Ransomware has increasingly grown to become more of an issue in the past few years. Companies, whether large or small, are still being heavily affected by ransomware which encrypts their files and demands a ransom fee in the form of cryptocurrency.
Such companies are left with a crucial decision of whether to reconstruct their various systems from the beginning to remove the ransomware or pay the ransom fee to the criminals in the expectation that they will provide the encryption keys.
Ransomware operators are occasionally described as expert criminals, and despite the fact that they are unquestionably sophisticated, many ransomware attacks can be avoided by adhering to some simple steps.
These essential steps include security maintenance such as keeping your software up-to-date with the latest patch. A number of ransomware attacks causing the most issues depend on a few obsolete software vulnerabilities for the purpose of disseminating.
Patches for the security vulnerabilities are easily accessible, but numerous businesses are not implementing them. Indubitably, updating software is considered a tedious and labour-intensive task which is of little merit. Nevertheless, reconstructing all of your customer databases after a successful ransomware attack is likely to take even more time and energy.
Moreover, another fact is that there are far too many companies that are willing to pay the ransom fee. This indicates that ransomware operators continue to dominate. While it is difficult to estimate precisely how many ransomware victims in fact pay the ransom fee, it is evident that ransomware is a highly profitable business for cybercriminals.
Even though law enforcement agencies typically will recommend that victims should refrain from paying the ransom fee, some companies face the risk of losing their entire businesses if they decide to not pay the demanded cryptocurrency amount.
In other words, some companies will indeed pay the ransom fee to save their businesses from collapsing. The main issue is that not only do the criminals profit from this, but it additionally encourages more criminals to partake in future ransomware schemes in order to make a quick profit.
When the ransomware operators receive more money, it illustrates that they grow in capacity in terms of recruiting developers to improve the efficiency of their ransomware. An increase in cryptocurrency payments from ransomware indicates that the criminals may spend more time and energy on more lucrative targets that could require more time and resources to crack.
Many law enforcement agencies struggle with scarce resources that investigating significant crimes is tough enough. Attempting to investigate cybercrimes, which is never the highest priority, is even more difficult since only a few investigators possess the expertise to comprehend what crime is exactly being committed, much less figure out how to trace the criminals involved.
Even though some law enforcement agencies possess the resources and expertise to follow the ransomware operators, there exists the truth that several cybercriminals will be difficult to trace. In cases where law enforcement may be able to identify the criminals, they frequently reside in jurisdictions far away that may present obstacles in terms of handing them over to be prosecuted. In certain instances, the line among the ransomware operators and the nation itself is fuzzy.
Furthermore, no company thinks that they will become the next victim of a ransomware attack. This is a significant issue as it is one of the primary reasons why ransomware attacks are succeeding in the first place. Some companies believe they are too small or unpopular to be observed by ransomware operators.

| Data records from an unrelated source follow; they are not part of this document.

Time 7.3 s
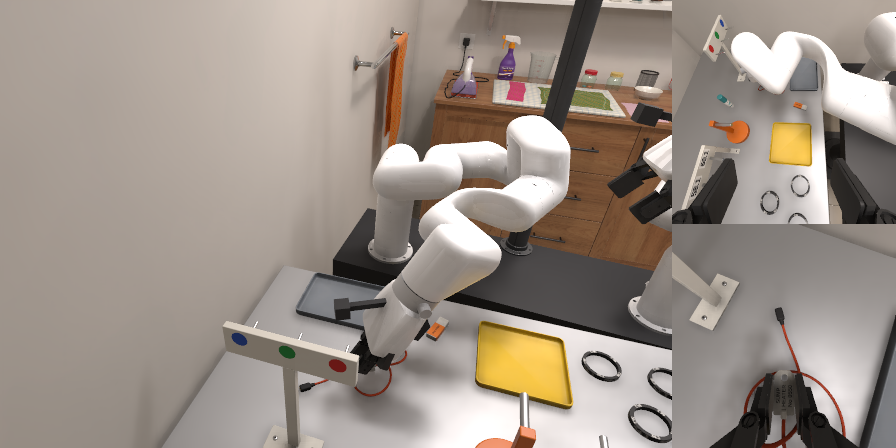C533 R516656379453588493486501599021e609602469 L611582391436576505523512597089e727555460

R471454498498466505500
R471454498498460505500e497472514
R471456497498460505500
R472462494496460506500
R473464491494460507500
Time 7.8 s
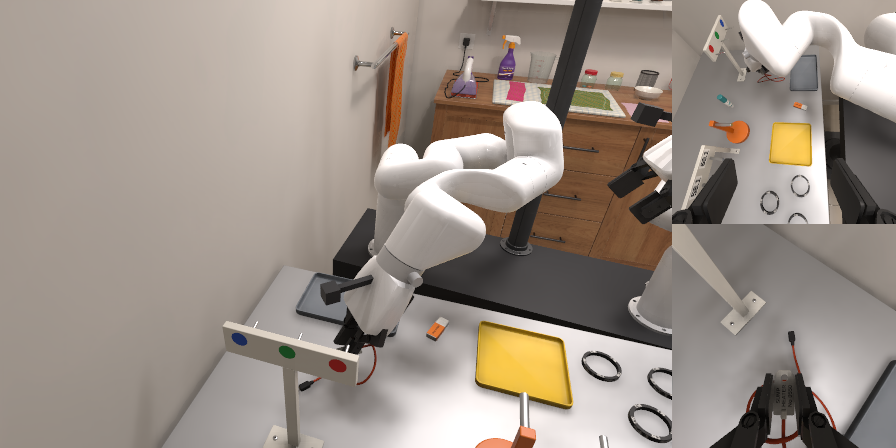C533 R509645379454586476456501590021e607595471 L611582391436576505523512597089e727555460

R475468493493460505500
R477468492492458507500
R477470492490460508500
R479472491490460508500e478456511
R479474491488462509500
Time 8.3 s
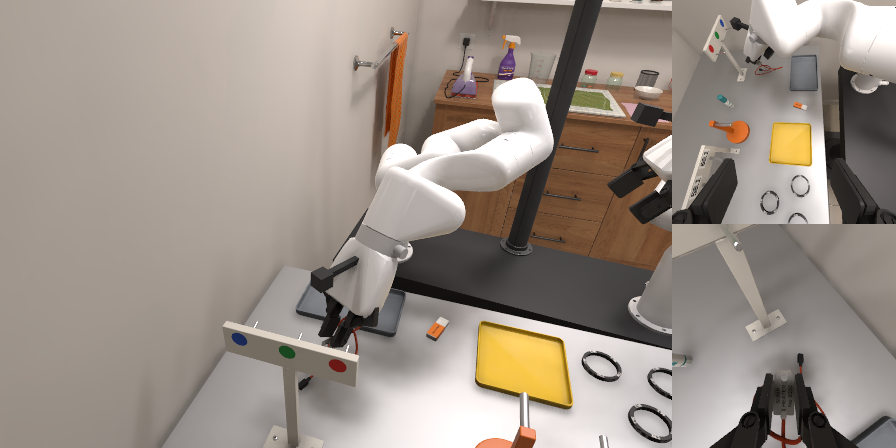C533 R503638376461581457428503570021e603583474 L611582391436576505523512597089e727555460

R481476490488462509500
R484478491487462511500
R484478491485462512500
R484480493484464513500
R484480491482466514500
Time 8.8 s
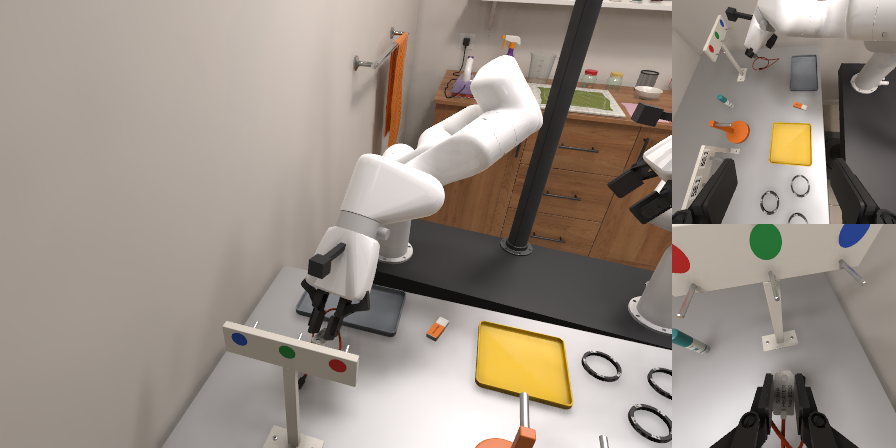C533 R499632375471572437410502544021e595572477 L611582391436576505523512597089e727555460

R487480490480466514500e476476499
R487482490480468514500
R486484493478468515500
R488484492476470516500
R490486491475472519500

In addition, some other companies firmly believe that they are too well-guarded to be at risk of a ransomware infection. Such companies may be mistaken as ransomware operators may find smaller targets more attractive since they may be easier to lure into opening emails containing malware.

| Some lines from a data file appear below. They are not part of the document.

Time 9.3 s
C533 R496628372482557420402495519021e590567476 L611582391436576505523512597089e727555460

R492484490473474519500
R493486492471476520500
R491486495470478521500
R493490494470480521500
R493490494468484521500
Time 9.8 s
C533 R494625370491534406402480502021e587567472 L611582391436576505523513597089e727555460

Also, some ransomware operators may begin by randomly scanning for internet-facing ports which can put any company of any size in danger of a ransomware infection. When large companies believe they are immune to ransomware, it is definitely not true as there are various real-life examples of large companies being compromised by ransomware operators who possess the resources and time to wait it out before striking.
Lastly, some employees working in companies are not trained to recognize security threats. As some ransomware attacks begin with an email, an employee who makes a poor decision may ultimately put their company in jeopardy.
Educating employees is crucial in preventing phishing attempts and ransomware infections. One small mistake can mean one big opportunity to the criminals since it may grant them access to the corporate network. Often companies do not change the default passwords throughout the network or grant too many employees too many permissions for accessing systems.
When an employee’s account is granted many permissions, it could permit the criminals to leverage it to its fullest potential.